Sowohl in Thüringen als auch in Sachsen wird die AfD vom Verfassungsschutz als gesichert rechtsextrem eingestuft. In beiden Ländern wird am 1. September gewählt. Die CDU von Sachsens Ministerpräsident Michael Kretschmer liegt in der Umfrage bei 30 Prozent und damit hinter der AfD auf Platz zwei. Die sächsischen Grünen kommen aktuell auf acht Prozent, die SPD erreicht sieben Prozent, die Linke sechs Prozent. Alle anderen Parteien würden nach aktuellem Stand an der Fünfprozenthürde scheitern - darunter auch das BSW, das auf vier Prozent kommt.

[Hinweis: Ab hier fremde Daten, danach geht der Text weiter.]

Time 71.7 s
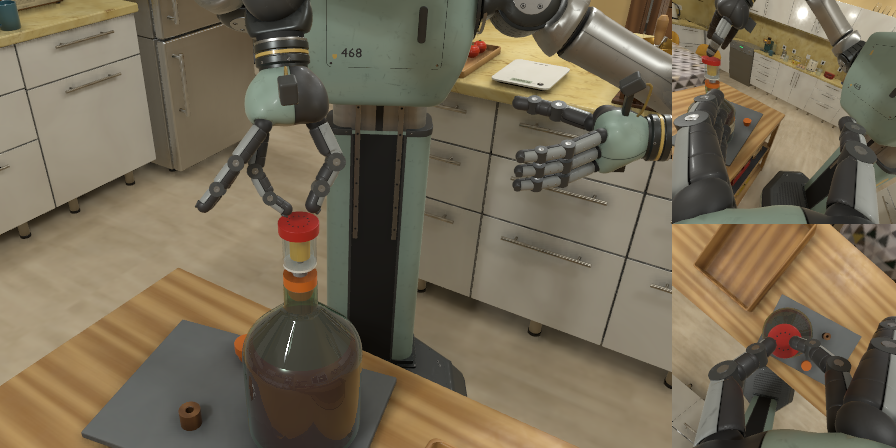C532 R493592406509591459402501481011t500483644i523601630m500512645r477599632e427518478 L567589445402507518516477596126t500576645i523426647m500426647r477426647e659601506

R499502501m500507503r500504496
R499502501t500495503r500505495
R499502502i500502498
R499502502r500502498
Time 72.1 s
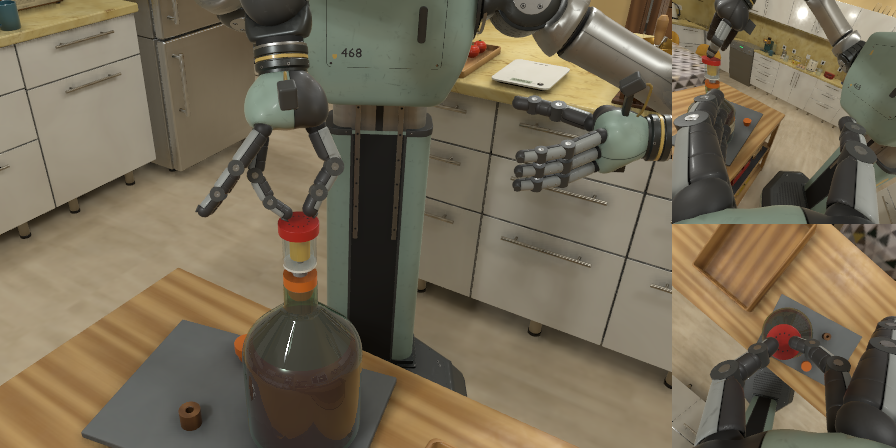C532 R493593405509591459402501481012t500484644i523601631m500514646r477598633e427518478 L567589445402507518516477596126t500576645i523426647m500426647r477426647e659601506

In Brandenburg ist die SPD von Ministerpräsident Dietmar Woidke in der Umfrage mit 22 Prozent hinter der AfD ebenfalls nur noch zweitstärkste Kraft, gefolgt von der CDU mit 16 Prozent. Wie in Sachsen hätten auch in Brandenburg SPD, CDU und Grüne weiterhin gemeinsam eine Mehrheit. Die Grünen kommen auf sieben Prozent, die Linke liegt bei sechs Prozent. Die Freien Wähler, die bereits im Potsdamer Landtag vertreten sind, kommen auf fünf Prozent. Das Wagenknecht-Bündnis liegt bei vier Prozent. In Brandenburg wird am 22. September gewählt.

Sachsens CDU-Ministerpräsident Kretschmer warf der Ampelregierung vor, sie habe "mit einer Vielzahl von Einzelentscheidungen eine Stimmung mit viel Groll und Wut produziert". Dass die AfD in Sachsen vor der CDU liege, habe sich aufgrund des "Ampel-Hickhacks in Berlin" ergeben, sagte Kretschmer dem "Handelsblatt". Er gab sich zugleich zuversichtlich: "Das kann sich alles wieder ändern."

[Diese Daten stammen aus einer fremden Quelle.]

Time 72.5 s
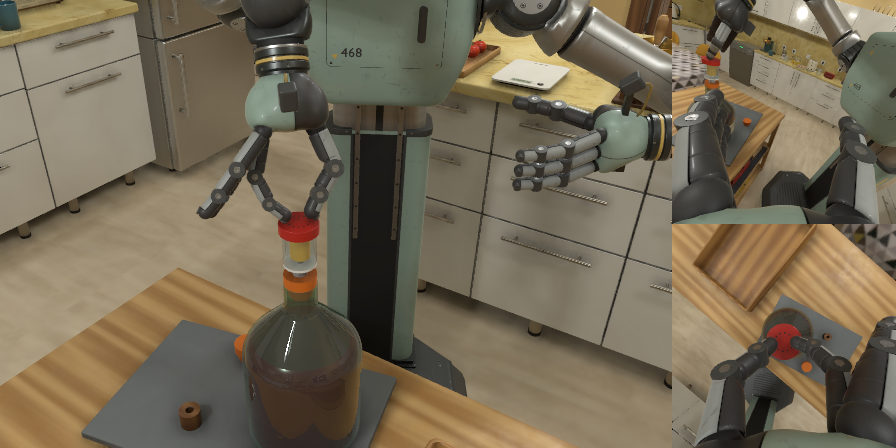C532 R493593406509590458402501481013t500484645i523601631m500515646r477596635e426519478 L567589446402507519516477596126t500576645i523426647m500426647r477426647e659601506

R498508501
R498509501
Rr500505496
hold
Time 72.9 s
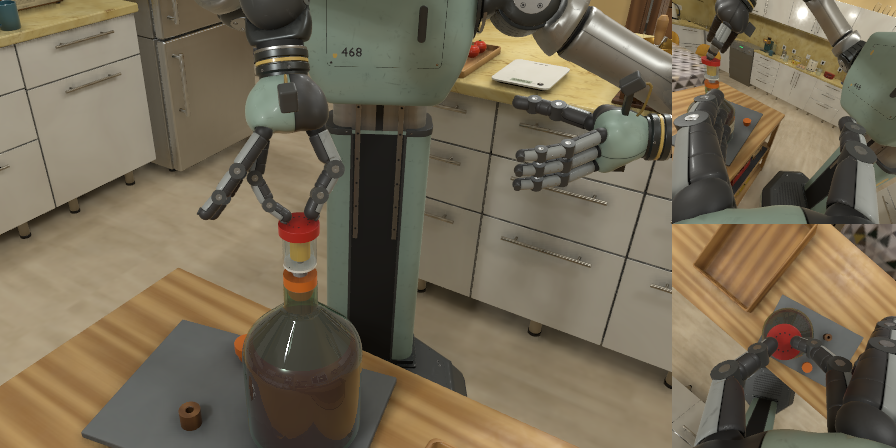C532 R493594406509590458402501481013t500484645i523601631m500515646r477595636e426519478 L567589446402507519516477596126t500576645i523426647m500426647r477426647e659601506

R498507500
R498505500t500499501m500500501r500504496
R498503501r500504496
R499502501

Thüringens CDU-Landes- und Fraktionschef Mario Voigt sieht eine Wechselstimmung im Freistaat. "Die links-grüne Ramelow-Koalition hat keine Mehrheit mehr, die Menschen wollen den Wechsel", sagte er der "Welt". Zugleich attackierte er AfD-Landeschef Björn Höcke. Es sei ausgeschlossen, das Land "einem westdeutschen Oberlehrer, der die Demokratie verachtet, zu überlassen". Für die CDU schloss Voigt erneut eine Zusammenarbeit mit der AfD oder der Linken aus.

Sollte bei der Wahl zum Ministerpräsidenten im Thüringer Landtag in den ersten beiden Wahlgängen keiner der Kandidaten eine Mehrheit bekommen, will Voigt nach eigenem Bekunden in den dritten Wahlgang ziehen. Es sei klar, "dass wenn es einen dritten Wahlgang gibt, die CDU antreten wird". Forsa befragte in Sachsen, Thüringen und Brandenburg zwischen dem 6. beziehungsweise 7. Januar und 10. Januar jeweils mehr als tausend Wahlberechtigte.